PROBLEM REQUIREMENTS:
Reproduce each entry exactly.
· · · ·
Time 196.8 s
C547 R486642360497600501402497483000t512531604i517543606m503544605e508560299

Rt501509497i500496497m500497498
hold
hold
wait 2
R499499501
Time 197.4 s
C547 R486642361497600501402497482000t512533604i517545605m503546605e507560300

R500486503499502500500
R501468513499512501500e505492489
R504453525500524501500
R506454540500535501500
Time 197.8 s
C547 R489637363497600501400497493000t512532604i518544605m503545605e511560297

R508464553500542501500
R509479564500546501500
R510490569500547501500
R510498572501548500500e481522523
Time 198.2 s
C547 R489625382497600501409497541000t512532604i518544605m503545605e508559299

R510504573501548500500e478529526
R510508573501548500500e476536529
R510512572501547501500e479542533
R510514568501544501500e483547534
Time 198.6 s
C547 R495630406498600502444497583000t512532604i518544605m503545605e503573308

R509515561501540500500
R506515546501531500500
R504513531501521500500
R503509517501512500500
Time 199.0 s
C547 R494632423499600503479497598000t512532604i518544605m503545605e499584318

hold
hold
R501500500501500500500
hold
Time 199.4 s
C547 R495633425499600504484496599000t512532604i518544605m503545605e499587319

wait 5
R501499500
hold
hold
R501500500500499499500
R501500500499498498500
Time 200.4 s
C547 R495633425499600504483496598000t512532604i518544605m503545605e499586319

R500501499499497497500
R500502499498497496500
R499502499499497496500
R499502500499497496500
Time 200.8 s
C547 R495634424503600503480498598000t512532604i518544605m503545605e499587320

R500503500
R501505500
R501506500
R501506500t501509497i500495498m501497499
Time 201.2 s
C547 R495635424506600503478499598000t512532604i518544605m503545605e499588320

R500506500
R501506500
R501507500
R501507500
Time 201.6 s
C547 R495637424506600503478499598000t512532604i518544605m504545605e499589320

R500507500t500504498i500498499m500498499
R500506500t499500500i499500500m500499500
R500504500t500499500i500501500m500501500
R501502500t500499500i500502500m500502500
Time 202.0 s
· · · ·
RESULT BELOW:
Time 196.8 s
C547 R486642360497600501402497483000t512531604i517543606m503544605e508560299

Rt501509497i500496497m500497498
hold
hold
wait 2
R499499501
Time 197.4 s
C547 R486642361497600501402497482000t512533604i517545605m503546605e507560300

R500486503499502500500
R501468513499512501500e505492489
R504453525500524501500
R506454540500535501500
Time 197.8 s
C547 R489637363497600501400497493000t512532604i518544605m503545605e511560297

R508464553500542501500
R509479564500546501500
R510490569500547501500
R510498572501548500500e481522523
Time 198.2 s
C547 R489625382497600501409497541000t512532604i518544605m503545605e508559299

R510504573501548500500e478529526
R510508573501548500500e476536529
R510512572501547501500e479542533
R510514568501544501500e483547534
Time 198.6 s
C547 R495630406498600502444497583000t512532604i518544605m503545605e503573308

R509515561501540500500
R506515546501531500500
R504513531501521500500
R503509517501512500500
Time 199.0 s
C547 R494632423499600503479497598000t512532604i518544605m503545605e499584318

hold
hold
R501500500501500500500
hold
Time 199.4 s
C547 R495633425499600504484496599000t512532604i518544605m503545605e499587319

wait 5
R501499500
hold
hold
R501500500500499499500
R501500500499498498500
Time 200.4 s
C547 R495633425499600504483496598000t512532604i518544605m503545605e499586319

R500501499499497497500
R500502499498497496500
R499502499499497496500
R499502500499497496500
Time 200.8 s
C547 R495634424503600503480498598000t512532604i518544605m503545605e499587320

R500503500
R501505500
R501506500
R501506500t501509497i500495498m501497499
Time 201.2 s
C547 R495635424506600503478499598000t512532604i518544605m503545605e499588320

R500506500
R501506500
R501507500
R501507500
Time 201.6 s
C547 R495637424506600503478499598000t512532604i518544605m504545605e499589320

R500507500t500504498i500498499m500498499
R500506500t499500500i499500500m500499500
R500504500t500499500i500501500m500501500
R501502500t500499500i500502500m500502500
Time 202.0 s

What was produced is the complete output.